Restorasyonu süren, İstanbul’un simgelerinden Kız Kulesi’nin bir vakitler kara irtibatı olduğu öne sürüldü. İç mimar Misbah İşli, Kız Kulesi üzerine yaptığı araştırmada, karadan kuleye sütunlu bir yolun olduğunu tespit ettiğini öne sürüyor. Hürriyet’ten Seda Türkoğlu‘nun haberine nazaran İşli, Kız Kulesi’ndeki bilinmeyen geçit argümanlarını araştırırken yolla karşılaştı.
Söz konusu yolun denizin berrak olduğu günlerde yosunlu bir sınır olarak göründüğünü belirten İşli, “Açık havalarda denizi Çürüksulu Yalısı önündeki merdivenli yoldan gözlemledim.
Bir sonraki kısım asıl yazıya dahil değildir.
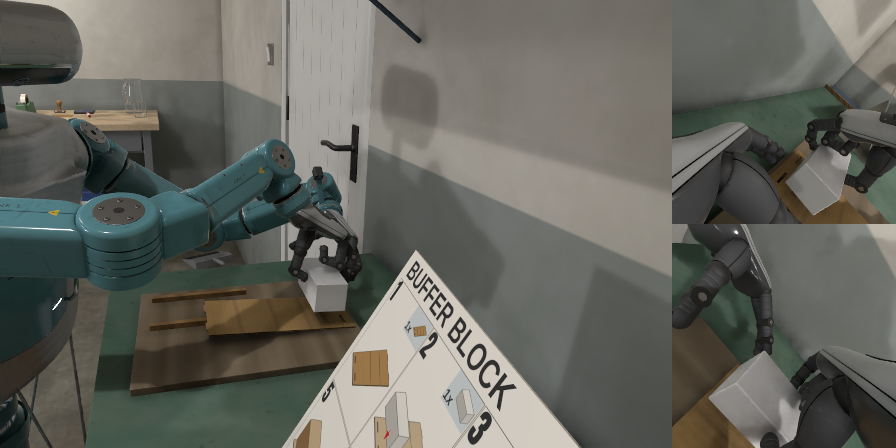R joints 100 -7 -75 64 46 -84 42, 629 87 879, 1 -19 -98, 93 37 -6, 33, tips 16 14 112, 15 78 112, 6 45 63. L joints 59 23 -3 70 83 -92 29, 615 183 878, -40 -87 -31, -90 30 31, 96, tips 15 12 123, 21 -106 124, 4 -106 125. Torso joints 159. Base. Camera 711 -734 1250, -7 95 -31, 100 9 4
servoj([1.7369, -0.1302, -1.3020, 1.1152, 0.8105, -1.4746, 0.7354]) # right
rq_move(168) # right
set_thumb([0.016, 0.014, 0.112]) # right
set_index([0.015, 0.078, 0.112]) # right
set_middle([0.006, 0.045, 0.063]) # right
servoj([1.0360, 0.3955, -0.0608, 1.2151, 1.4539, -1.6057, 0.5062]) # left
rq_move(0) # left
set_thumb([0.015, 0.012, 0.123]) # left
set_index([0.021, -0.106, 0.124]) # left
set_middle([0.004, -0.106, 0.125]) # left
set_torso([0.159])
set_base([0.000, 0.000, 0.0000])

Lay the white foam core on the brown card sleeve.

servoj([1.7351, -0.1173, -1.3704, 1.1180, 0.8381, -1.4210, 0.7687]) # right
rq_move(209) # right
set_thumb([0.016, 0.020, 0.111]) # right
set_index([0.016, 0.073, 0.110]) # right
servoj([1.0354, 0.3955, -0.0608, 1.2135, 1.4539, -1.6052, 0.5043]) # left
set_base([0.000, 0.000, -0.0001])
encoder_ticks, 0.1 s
Birkaç sefer fotoğrafladım. O denli ki, kuleye giden yolu net bir formda ayırt edebildim. Google Earth üzerinden alınan uydu imgelerinde de, yol sınırının Kız Kulesi’nin ne tarafına çıktığı rahat bir formda görülebiliyor” diyor.
‘Damalis’, MÖ 5. yüzyılda Üsküdar’ı zapt eden Atinalı General Haris’in eşinin ismi olarak biliniyor. Rivayete nazaran Damalis burada vefat etmiş ve ve doruğun önündeki burun ‘Damalis Burnu’ olarak anılmaya başlanmış.
İşli, kule-kara ortasındaki yolun 220-230 metre civarında olduğunu iddia ederken, burada kaç sütun bulunduğunu ve bunların hangi periyoda ilişkin olduğunu bilmenin şu an için güç olduğunu söylüyor. Vakitle doğal etmenlerden ötürü bu yolun çökmüş olabileceğini belirten İşli, bölgedeki sualtı fotoğraflarında da sütunlara dair kalıntılar olduğunu belirtiyor. Araştırmaları sonrası da, muhtemel sütunlu yolun evvel kara kalem çizimlerini sonra da 3 boyutlu (3D) modellemelerini yapmış.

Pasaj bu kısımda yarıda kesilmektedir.